Everyone in the above case would like to get a good education. Good school, good college, good tutorial and so on. Now the question that arises is can a single class cater the needs of all the categories of students. I have almost never seen something like this. I have seen that students need to choose their classes.
Intelligent and highly inspiring students usually will choose the best classes where they will try to solve and experiment with the problems.
Not so intelligent students will like easier classes where they can solve and get confident on simpler and average problems. Those who are too weak will hardly concentrate.
If this is the level of diversities, then how to include them all in a single class?
If the teacher will give his or her attention to the weaker students, then ultimately the intelligent and highly aspiring students will lose their interest and motivation. They would suffer.
On the other hand if the teacher emphasizes them then the weaker students will find it hard to continue and thus suffer a lot. They will do even worse in the exam. On the other hand it will be very illogical to expect that a teacher will be able to teach students almost individually according to their position in diversity in a classroom of 30 students or often even much more.
When handling very diverse students, especially diverse in learning abilities in a classroom of many, say 30 students or more, then that can become very hard and complex, even often very unproductive. But there can be an easy way out, a way which can be at least workable.

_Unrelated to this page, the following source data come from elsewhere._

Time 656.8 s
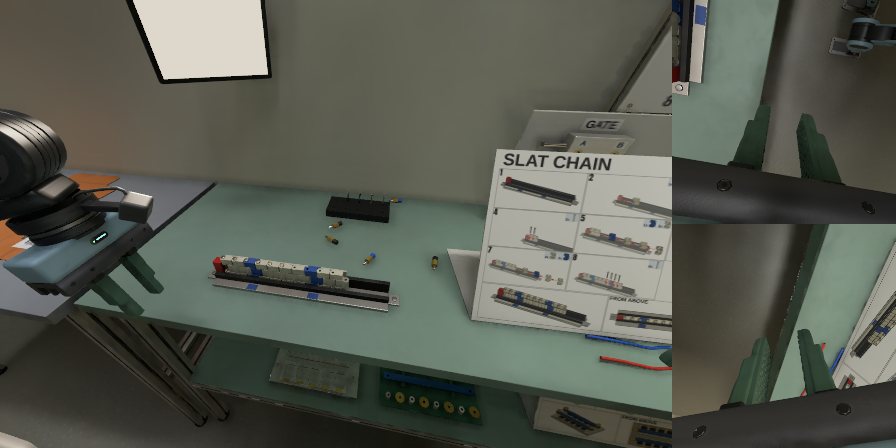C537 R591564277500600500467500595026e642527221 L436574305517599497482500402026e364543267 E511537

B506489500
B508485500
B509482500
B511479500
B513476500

The teacher can use two different modes, viz. ‘Divide and rule’ and ‘unity in diversity’, intelligently selecting their applicabilities from case to case.
Divide-and-rule:
In some of the cases of learning assignments the teacher can use this model to divide his students into different groups according to their learning abilities and try to bring out the best from each group.
Unity in diversity:
In other cases of learning assignments, the teacher can almost equally distribute the students with different levels of learning abilities in each single group. In such groups students of different learning abilities work in a team and that can foster better communication and tolerance among students despite diversities.
Thus we see that diversity in education and inclusive classrooms are trends of today but not without pros and cons. We saw some cases of implementations and implications of inclusive classrooms, but this is far from something exhaustive. Worldwide research is going on among educationists and academicians and we can expect more interesting and intriguing results in future.
With this article this is our introduction to the subject over here in Kridhatutor Blog. I am optimistic to discuss much more on the diversity in education and inclusive classrooms in our future articles.